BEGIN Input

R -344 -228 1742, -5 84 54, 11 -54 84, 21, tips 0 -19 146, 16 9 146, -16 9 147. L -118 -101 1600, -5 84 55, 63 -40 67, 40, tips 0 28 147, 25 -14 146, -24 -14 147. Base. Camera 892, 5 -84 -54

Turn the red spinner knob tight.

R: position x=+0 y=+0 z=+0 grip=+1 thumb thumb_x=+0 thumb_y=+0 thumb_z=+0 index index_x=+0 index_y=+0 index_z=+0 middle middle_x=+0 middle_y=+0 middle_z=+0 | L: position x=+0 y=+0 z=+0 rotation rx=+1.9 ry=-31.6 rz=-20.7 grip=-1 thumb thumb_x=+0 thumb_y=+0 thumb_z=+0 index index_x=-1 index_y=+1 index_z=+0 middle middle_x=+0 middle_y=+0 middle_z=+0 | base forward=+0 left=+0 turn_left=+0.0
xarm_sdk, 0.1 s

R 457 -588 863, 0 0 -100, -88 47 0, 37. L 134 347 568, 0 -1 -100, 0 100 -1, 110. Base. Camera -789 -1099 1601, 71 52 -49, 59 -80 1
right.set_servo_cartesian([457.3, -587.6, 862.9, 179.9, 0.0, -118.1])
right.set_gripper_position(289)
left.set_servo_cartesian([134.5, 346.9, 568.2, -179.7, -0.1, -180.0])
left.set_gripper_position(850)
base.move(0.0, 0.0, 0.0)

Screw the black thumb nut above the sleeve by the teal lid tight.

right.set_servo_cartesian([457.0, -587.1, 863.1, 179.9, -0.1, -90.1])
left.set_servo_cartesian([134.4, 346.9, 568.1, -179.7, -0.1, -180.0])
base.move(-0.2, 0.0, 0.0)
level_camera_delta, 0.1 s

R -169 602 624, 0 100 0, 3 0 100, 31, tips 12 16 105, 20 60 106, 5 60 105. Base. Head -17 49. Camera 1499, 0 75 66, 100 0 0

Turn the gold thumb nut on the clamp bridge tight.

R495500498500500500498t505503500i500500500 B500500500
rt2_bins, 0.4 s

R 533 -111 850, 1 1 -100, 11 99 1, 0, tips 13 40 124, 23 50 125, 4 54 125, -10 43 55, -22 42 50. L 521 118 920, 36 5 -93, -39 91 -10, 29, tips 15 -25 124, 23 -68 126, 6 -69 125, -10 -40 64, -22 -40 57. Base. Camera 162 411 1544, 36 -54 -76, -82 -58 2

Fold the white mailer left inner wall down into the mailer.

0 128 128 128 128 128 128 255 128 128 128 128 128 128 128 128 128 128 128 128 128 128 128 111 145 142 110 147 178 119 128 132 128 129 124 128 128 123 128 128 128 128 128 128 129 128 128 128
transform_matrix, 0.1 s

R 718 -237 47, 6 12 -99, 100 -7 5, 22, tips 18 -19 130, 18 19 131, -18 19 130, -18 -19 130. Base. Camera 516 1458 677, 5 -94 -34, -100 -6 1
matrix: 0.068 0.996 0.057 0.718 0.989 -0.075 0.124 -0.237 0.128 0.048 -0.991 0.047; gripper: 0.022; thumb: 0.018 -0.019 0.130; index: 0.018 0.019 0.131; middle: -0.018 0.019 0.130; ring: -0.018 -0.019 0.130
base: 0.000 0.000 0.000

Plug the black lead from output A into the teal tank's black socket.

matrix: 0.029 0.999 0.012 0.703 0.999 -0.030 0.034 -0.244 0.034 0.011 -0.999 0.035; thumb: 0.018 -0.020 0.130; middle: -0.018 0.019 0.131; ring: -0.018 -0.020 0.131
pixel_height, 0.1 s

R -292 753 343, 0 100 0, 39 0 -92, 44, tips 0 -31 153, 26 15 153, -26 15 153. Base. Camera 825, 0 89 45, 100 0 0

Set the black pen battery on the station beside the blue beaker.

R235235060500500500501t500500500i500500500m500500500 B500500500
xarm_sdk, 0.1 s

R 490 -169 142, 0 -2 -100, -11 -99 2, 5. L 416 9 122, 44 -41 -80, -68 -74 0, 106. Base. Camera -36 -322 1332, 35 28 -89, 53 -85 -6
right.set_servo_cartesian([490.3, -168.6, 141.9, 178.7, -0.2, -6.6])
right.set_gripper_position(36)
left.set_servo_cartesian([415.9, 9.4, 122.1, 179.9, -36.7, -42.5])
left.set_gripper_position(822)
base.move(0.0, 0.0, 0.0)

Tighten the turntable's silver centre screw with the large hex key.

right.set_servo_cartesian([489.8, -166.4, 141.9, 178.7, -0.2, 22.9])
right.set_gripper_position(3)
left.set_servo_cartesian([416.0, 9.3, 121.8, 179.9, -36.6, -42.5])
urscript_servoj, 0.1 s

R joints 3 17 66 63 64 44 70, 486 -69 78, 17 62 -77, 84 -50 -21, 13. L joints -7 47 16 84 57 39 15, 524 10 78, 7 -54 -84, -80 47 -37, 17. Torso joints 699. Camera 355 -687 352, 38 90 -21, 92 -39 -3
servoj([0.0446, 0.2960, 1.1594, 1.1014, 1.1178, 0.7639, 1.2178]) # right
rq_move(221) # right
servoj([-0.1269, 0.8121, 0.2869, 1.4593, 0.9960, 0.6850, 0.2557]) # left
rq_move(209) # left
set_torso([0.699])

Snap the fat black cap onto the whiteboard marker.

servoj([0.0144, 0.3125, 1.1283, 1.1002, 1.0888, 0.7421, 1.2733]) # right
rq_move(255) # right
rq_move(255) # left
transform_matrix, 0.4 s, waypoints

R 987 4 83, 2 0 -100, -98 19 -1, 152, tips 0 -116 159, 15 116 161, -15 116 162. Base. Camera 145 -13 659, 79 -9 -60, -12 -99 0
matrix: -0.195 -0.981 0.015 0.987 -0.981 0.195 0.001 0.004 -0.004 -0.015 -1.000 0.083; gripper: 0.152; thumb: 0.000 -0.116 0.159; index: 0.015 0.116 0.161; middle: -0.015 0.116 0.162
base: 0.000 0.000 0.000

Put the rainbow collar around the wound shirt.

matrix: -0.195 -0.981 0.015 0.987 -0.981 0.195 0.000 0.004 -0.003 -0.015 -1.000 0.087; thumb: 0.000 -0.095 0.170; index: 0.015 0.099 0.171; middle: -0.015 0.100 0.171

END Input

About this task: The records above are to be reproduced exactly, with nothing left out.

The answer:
R -344 -228 1742, -5 84 54, 11 -54 84, 21, tips 0 -19 146, 16 9 146, -16 9 147. L -118 -101 1600, -5 84 55, 63 -40 67, 40, tips 0 28 147, 25 -14 146, -24 -14 147. Base. Camera 892, 5 -84 -54

Turn the red spinner knob tight.

R: position x=+0 y=+0 z=+0 grip=+1 thumb thumb_x=+0 thumb_y=+0 thumb_z=+0 index index_x=+0 index_y=+0 index_z=+0 middle middle_x=+0 middle_y=+0 middle_z=+0 | L: position x=+0 y=+0 z=+0 rotation rx=+1.9 ry=-31.6 rz=-20.7 grip=-1 thumb thumb_x=+0 thumb_y=+0 thumb_z=+0 index index_x=-1 index_y=+1 index_z=+0 middle middle_x=+0 middle_y=+0 middle_z=+0 | base forward=+0 left=+0 turn_left=+0.0
xarm_sdk, 0.1 s

R 457 -588 863, 0 0 -100, -88 47 0, 37. L 134 347 568, 0 -1 -100, 0 100 -1, 110. Base. Camera -789 -1099 1601, 71 52 -49, 59 -80 1
right.set_servo_cartesian([457.3, -587.6, 862.9, 179.9, 0.0, -118.1])
right.set_gripper_position(289)
left.set_servo_cartesian([134.5, 346.9, 568.2, -179.7, -0.1, -180.0])
left.set_gripper_position(850)
base.move(0.0, 0.0, 0.0)

Screw the black thumb nut above the sleeve by the teal lid tight.

right.set_servo_cartesian([457.0, -587.1, 863.1, 179.9, -0.1, -90.1])
left.set_servo_cartesian([134.4, 346.9, 568.1, -179.7, -0.1, -180.0])
base.move(-0.2, 0.0, 0.0)
level_camera_delta, 0.1 s

R -169 602 624, 0 100 0, 3 0 100, 31, tips 12 16 105, 20 60 106, 5 60 105. Base. Head -17 49. Camera 1499, 0 75 66, 100 0 0

Turn the gold thumb nut on the clamp bridge tight.

R495500498500500500498t505503500i500500500 B500500500
rt2_bins, 0.4 s

R 533 -111 850, 1 1 -100, 11 99 1, 0, tips 13 40 124, 23 50 125, 4 54 125, -10 43 55, -22 42 50. L 521 118 920, 36 5 -93, -39 91 -10, 29, tips 15 -25 124, 23 -68 126, 6 -69 125, -10 -40 64, -22 -40 57. Base. Camera 162 411 1544, 36 -54 -76, -82 -58 2

Fold the white mailer left inner wall down into the mailer.

0 128 128 128 128 128 128 255 128 128 128 128 128 128 128 128 128 128 128 128 128 128 128 111 145 142 110 147 178 119 128 132 128 129 124 128 128 123 128 128 128 128 128 128 129 128 128 128
transform_matrix, 0.1 s

R 718 -237 47, 6 12 -99, 100 -7 5, 22, tips 18 -19 130, 18 19 131, -18 19 130, -18 -19 130. Base. Camera 516 1458 677, 5 -94 -34, -100 -6 1
matrix: 0.068 0.996 0.057 0.718 0.989 -0.075 0.124 -0.237 0.128 0.048 -0.991 0.047; gripper: 0.022; thumb: 0.018 -0.019 0.130; index: 0.018 0.019 0.131; middle: -0.018 0.019 0.130; ring: -0.018 -0.019 0.130
base: 0.000 0.000 0.000

Plug the black lead from output A into the teal tank's black socket.

matrix: 0.029 0.999 0.012 0.703 0.999 -0.030 0.034 -0.244 0.034 0.011 -0.999 0.035; thumb: 0.018 -0.020 0.130; middle: -0.018 0.019 0.131; ring: -0.018 -0.020 0.131
pixel_height, 0.1 s

R -292 753 343, 0 100 0, 39 0 -92, 44, tips 0 -31 153, 26 15 153, -26 15 153. Base. Camera 825, 0 89 45, 100 0 0

Set the black pen battery on the station beside the blue beaker.

R235235060500500500501t500500500i500500500m500500500 B500500500
xarm_sdk, 0.1 s

R 490 -169 142, 0 -2 -100, -11 -99 2, 5. L 416 9 122, 44 -41 -80, -68 -74 0, 106. Base. Camera -36 -322 1332, 35 28 -89, 53 -85 -6
right.set_servo_cartesian([490.3, -168.6, 141.9, 178.7, -0.2, -6.6])
right.set_gripper_position(36)
left.set_servo_cartesian([415.9, 9.4, 122.1, 179.9, -36.7, -42.5])
left.set_gripper_position(822)
base.move(0.0, 0.0, 0.0)

Tighten the turntable's silver centre screw with the large hex key.

right.set_servo_cartesian([489.8, -166.4, 141.9, 178.7, -0.2, 22.9])
right.set_gripper_position(3)
left.set_servo_cartesian([416.0, 9.3, 121.8, 179.9, -36.6, -42.5])
urscript_servoj, 0.1 s

R joints 3 17 66 63 64 44 70, 486 -69 78, 17 62 -77, 84 -50 -21, 13. L joints -7 47 16 84 57 39 15, 524 10 78, 7 -54 -84, -80 47 -37, 17. Torso joints 699. Camera 355 -687 352, 38 90 -21, 92 -39 -3
servoj([0.0446, 0.2960, 1.1594, 1.1014, 1.1178, 0.7639, 1.2178]) # right
rq_move(221) # right
servoj([-0.1269, 0.8121, 0.2869, 1.4593, 0.9960, 0.6850, 0.2557]) # left
rq_move(209) # left
set_torso([0.699])

Snap the fat black cap onto the whiteboard marker.

servoj([0.0144, 0.3125, 1.1283, 1.1002, 1.0888, 0.7421, 1.2733]) # right
rq_move(255) # right
rq_move(255) # left
transform_matrix, 0.4 s, waypoints

R 987 4 83, 2 0 -100, -98 19 -1, 152, tips 0 -116 159, 15 116 161, -15 116 162. Base. Camera 145 -13 659, 79 -9 -60, -12 -99 0
matrix: -0.195 -0.981 0.015 0.987 -0.981 0.195 0.001 0.004 -0.004 -0.015 -1.000 0.083; gripper: 0.152; thumb: 0.000 -0.116 0.159; index: 0.015 0.116 0.161; middle: -0.015 0.116 0.162
base: 0.000 0.000 0.000

Put the rainbow collar around the wound shirt.

matrix: -0.195 -0.981 0.015 0.987 -0.981 0.195 0.000 0.004 -0.003 -0.015 -1.000 0.087; thumb: 0.000 -0.095 0.170; index: 0.015 0.099 0.171; middle: -0.015 0.100 0.171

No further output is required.